En estos días —-parece que propicios para la mirada atrás-— se ha cumplido también el décimo aniversario de la muerte de Adolfo Bioy Casares. Aristocrático dandi, políglota desde la infancia, tan británico, tan afrancesado, las viejas primeras espadas de los suplementos culturales de Buenos Aires recuerdan con nostalgia sus últimos paseos por la ciudad, todo un magisterio del antiguo mundo. Un poco más adelante en el diario, bajo el epígrafe de «Nuevos tiempos: el trabajo remoto», un titular habla de «Los que cambiaron Ezeiza [el aeropuerto internacional bonaerense] por Internet», El reportaje comienza: «Si la crisis de 2001 fue para muchos un pasaporte para emigrar, para otros abrió una posibilidad intermedia. Cada vez más los argentinos trabajan en el exterior sin necesidad de tomarse un avión. Secretarias virtuales, analistas en comunicaciones y telemarketers…».

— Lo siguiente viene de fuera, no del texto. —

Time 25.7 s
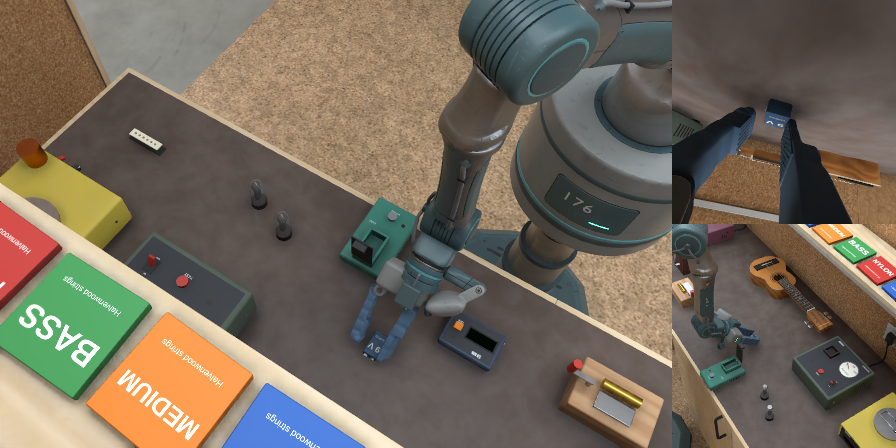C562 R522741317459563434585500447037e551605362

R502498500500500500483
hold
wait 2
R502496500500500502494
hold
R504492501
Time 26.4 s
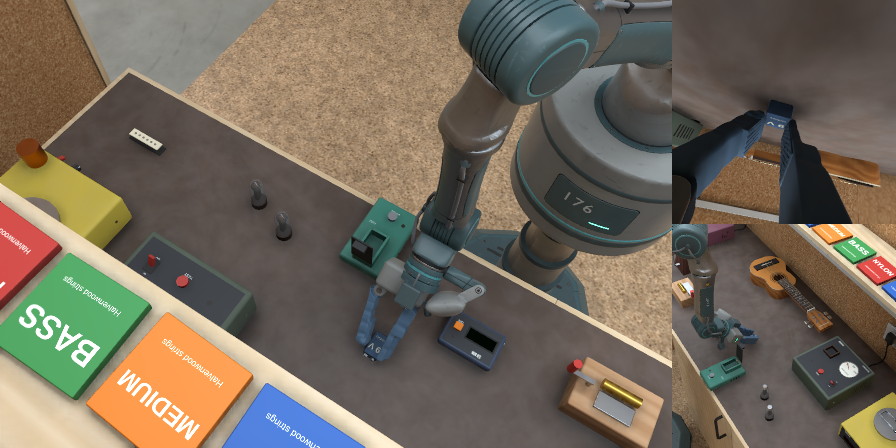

La velocidad del ADSL y su caudal casi ilimitado frente a la lentitud del barco que atraviesa el océano con el sucinto estómago de su bodega. El ritmo pausado de los paseos de Bioy, de sus conversaciones fuera del tiempo con Borges, frente a la fugacidad de los blogs. Quizá sólo se trate del mismo desconcierto, pero acelerado.

Y una sensación de vértigo irreparable. «El Globo de Funes», uno de los blogs que recorren la vida cultural porteña, muestra la viñeta de un tal Tchó, desdibujado héroe de cómic uniformado de perilla y coleta underground, que declara: «Tchó cree que pasarse el día mirando blogs es de una estupidez trepidante y sin parangones en la Historia misma del ocio en la Humanidad». ¿Ironía o SOS?